In the wake of the Holocaust, many prominent Jews, including the philosopher Martin Buber and the political scientist Hannah Arendt, warned that establishing an ethnic state for Jews would plunge the entire region into incessant violence.

They believed that only a pluralistic state for all inhabitants of Palestine would ensure peace. Since then, over a million Israeli citizens have left their perennially threatened ethnocracy for liberal democracies elsewhere.

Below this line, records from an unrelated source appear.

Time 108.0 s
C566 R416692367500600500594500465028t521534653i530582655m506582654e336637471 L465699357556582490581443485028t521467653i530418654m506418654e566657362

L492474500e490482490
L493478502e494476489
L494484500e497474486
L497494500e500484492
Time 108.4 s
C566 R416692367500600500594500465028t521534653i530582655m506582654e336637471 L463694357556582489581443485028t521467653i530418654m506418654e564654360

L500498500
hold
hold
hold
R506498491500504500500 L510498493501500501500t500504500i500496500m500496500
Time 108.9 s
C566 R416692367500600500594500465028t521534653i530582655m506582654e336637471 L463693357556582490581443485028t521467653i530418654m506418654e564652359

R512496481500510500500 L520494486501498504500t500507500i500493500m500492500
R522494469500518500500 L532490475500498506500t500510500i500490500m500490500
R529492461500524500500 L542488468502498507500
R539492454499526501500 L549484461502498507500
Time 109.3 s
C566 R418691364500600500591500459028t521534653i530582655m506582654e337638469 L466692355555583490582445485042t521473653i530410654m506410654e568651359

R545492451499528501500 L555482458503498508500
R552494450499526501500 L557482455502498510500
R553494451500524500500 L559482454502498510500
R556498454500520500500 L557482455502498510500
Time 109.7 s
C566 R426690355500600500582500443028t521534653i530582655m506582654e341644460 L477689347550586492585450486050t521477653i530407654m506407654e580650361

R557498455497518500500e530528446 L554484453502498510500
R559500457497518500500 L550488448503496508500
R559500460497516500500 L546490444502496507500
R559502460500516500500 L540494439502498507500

Many more Israeli Jews have settled in Canada than Canadian Jews who have left their country for Israel.

Canadians mean well when they associate Jews, who suffered in the Holocaust because of their ethnicity, with the state of Israel, which has assured this ethnic group a monopoly on power.

Thus they uphold the myth according to which Israel represents the Jews around the world and constitutes their natural homeland. This does not help to fight prejudice.

To fight antisemitism, it is crucial to dissociate Jews and Judaism from the State of Israel and its behaviour. Our parliamentarians should affirm the right of all Canadians to criticize Israel like any other country in the world, without the fear of being labelled antisemitic. This would be a sure way to rid Canada of the scourge of antisemitism, new and old.

Dr. Yakov M. Rabkin is Professor of History at the University of Montreal.

His recent book, A Threat from within: A Century of Jewish Opposition to Zionism (Fernwood), has been translated to eight languages and nominated for the Governor General Award.